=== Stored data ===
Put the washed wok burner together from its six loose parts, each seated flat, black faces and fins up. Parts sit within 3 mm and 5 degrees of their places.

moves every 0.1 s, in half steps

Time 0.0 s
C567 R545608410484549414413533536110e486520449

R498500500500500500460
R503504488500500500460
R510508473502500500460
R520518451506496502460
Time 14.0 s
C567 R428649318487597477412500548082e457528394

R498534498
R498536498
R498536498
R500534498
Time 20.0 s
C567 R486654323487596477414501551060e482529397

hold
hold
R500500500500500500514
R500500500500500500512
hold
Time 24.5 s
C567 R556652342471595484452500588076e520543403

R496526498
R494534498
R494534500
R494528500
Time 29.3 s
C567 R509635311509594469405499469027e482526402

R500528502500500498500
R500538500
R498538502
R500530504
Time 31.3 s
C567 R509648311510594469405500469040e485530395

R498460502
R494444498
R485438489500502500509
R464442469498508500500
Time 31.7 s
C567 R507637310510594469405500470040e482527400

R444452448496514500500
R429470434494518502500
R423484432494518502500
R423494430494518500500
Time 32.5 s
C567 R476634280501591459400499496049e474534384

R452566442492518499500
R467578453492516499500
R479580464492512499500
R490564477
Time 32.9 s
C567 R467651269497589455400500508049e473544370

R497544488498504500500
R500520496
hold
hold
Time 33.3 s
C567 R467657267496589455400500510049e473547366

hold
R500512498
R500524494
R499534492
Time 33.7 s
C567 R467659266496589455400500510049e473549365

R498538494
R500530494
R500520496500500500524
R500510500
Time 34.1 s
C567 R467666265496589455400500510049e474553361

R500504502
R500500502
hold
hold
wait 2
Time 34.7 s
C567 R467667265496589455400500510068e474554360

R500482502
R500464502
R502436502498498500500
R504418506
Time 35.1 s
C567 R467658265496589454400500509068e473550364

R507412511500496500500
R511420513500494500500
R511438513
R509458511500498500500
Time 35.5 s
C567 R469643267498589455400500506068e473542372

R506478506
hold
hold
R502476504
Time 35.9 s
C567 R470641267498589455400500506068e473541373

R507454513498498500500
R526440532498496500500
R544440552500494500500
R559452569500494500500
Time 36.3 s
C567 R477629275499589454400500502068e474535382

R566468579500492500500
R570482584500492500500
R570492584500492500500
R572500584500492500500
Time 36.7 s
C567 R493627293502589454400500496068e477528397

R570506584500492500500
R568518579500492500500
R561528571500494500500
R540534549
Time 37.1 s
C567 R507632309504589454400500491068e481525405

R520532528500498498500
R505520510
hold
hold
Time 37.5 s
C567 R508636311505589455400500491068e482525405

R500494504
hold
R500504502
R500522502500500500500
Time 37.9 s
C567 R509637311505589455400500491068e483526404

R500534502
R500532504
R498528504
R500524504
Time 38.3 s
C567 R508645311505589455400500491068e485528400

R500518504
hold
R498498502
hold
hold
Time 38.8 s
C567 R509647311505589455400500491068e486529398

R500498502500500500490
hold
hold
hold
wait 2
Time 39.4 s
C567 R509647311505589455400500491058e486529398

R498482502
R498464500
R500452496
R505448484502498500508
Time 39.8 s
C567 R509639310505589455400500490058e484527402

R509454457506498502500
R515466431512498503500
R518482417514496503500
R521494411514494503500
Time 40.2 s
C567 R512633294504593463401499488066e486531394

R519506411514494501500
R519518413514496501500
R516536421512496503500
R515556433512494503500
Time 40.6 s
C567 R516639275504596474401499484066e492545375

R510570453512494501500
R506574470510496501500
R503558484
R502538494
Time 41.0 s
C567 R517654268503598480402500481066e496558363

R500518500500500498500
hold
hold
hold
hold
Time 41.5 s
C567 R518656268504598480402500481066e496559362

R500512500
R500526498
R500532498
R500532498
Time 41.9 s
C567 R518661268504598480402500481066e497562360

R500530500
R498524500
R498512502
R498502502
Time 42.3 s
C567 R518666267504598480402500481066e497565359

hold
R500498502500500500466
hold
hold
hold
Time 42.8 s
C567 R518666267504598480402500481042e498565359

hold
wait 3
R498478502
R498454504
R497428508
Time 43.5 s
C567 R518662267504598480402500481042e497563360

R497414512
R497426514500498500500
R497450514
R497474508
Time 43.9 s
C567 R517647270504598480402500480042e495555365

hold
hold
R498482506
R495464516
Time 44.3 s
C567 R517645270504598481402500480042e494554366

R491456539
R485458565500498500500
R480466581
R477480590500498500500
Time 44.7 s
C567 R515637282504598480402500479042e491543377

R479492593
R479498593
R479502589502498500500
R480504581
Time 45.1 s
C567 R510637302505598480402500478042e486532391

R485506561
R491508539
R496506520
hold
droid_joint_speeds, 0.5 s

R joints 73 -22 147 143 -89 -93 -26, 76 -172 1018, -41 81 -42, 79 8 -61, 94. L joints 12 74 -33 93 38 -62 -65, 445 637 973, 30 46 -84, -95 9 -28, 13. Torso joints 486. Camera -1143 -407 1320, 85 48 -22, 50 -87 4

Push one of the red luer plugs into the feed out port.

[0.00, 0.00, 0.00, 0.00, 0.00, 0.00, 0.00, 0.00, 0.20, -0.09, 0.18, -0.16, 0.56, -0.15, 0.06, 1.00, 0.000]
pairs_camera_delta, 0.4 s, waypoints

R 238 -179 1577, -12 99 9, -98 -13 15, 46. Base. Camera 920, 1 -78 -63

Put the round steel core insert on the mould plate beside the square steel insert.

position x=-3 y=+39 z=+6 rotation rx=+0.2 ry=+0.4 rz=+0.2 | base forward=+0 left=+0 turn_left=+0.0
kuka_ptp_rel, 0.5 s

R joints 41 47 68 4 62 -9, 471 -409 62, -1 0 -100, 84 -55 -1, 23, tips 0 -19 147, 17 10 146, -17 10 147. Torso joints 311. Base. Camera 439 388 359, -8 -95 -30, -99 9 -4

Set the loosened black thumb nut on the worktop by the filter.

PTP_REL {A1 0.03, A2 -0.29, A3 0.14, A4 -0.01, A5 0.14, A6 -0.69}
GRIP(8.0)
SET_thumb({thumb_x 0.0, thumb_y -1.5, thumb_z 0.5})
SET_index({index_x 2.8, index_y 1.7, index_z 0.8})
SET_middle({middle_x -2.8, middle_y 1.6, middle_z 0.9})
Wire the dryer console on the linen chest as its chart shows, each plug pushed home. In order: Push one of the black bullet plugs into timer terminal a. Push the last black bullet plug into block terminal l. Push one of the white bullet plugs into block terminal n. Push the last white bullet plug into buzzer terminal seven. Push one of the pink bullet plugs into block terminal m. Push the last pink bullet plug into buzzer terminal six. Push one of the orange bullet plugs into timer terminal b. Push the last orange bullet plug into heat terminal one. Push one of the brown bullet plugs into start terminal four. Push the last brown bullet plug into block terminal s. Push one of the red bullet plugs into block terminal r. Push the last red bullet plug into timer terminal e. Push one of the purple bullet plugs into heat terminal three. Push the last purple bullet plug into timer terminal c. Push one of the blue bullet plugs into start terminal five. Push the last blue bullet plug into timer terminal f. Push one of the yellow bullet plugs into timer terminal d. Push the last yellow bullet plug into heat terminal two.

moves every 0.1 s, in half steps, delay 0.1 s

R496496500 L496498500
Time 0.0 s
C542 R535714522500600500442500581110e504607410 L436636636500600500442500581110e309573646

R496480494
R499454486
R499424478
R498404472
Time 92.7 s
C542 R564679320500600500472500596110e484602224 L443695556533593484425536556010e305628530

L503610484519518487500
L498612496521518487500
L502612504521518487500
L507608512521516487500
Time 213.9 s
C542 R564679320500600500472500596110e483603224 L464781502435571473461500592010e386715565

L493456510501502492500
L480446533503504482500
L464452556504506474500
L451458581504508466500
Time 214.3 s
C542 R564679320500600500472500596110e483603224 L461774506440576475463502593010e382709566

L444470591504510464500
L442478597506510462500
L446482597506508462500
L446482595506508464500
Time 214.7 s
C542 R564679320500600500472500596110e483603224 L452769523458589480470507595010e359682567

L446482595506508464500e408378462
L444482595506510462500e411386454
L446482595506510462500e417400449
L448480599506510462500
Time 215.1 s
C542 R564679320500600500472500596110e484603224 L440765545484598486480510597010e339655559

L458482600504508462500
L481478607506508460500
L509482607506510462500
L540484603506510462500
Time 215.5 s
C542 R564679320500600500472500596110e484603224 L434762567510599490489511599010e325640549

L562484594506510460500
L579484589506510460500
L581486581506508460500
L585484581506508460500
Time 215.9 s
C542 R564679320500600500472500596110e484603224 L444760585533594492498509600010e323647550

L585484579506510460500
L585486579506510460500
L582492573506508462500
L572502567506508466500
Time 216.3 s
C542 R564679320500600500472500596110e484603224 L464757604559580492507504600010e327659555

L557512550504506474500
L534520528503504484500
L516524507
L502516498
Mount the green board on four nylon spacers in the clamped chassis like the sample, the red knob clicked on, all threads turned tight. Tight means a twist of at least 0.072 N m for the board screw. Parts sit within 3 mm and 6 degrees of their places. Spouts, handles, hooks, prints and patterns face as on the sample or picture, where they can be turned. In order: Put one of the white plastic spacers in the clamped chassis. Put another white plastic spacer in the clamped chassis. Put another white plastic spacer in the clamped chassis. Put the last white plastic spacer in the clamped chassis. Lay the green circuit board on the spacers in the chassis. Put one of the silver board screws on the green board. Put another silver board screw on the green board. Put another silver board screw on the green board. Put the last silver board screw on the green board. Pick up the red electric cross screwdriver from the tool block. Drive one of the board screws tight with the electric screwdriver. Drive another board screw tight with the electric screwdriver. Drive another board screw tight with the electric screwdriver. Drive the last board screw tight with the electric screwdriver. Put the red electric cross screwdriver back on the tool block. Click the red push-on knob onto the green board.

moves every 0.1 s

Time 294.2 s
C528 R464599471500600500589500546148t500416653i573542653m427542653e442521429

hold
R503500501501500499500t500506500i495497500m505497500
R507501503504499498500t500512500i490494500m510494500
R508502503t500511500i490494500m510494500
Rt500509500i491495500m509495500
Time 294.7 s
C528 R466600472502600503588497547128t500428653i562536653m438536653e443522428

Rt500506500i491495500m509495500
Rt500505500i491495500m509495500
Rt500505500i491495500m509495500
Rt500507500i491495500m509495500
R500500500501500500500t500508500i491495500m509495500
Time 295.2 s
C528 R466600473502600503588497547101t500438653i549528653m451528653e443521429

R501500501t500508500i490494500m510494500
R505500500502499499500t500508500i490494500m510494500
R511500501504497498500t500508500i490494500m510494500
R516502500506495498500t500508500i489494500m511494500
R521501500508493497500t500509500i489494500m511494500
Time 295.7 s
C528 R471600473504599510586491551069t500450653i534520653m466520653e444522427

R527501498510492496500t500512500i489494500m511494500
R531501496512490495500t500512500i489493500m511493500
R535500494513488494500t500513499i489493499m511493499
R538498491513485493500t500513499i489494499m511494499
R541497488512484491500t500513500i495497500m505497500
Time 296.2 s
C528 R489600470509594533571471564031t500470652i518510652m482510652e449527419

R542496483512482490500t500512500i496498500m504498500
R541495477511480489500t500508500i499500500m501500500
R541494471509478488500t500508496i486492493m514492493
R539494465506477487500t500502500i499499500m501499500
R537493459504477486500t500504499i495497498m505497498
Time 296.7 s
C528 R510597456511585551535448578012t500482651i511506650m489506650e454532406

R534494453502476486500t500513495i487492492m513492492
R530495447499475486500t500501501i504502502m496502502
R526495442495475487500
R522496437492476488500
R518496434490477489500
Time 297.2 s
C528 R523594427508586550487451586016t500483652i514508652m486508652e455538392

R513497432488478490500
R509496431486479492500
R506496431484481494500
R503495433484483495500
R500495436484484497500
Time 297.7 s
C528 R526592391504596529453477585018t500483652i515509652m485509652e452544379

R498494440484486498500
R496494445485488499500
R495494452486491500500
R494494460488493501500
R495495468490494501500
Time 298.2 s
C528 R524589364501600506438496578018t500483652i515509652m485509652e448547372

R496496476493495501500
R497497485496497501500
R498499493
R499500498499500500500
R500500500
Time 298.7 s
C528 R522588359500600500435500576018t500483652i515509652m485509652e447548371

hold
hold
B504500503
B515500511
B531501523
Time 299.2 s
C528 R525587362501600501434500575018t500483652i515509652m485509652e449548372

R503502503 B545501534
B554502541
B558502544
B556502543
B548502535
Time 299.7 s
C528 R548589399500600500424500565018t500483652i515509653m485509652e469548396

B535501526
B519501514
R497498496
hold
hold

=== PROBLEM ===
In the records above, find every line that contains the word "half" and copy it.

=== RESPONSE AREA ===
moves every 0.1 s, in half steps
moves every 0.1 s, in half steps, delay 0.1 s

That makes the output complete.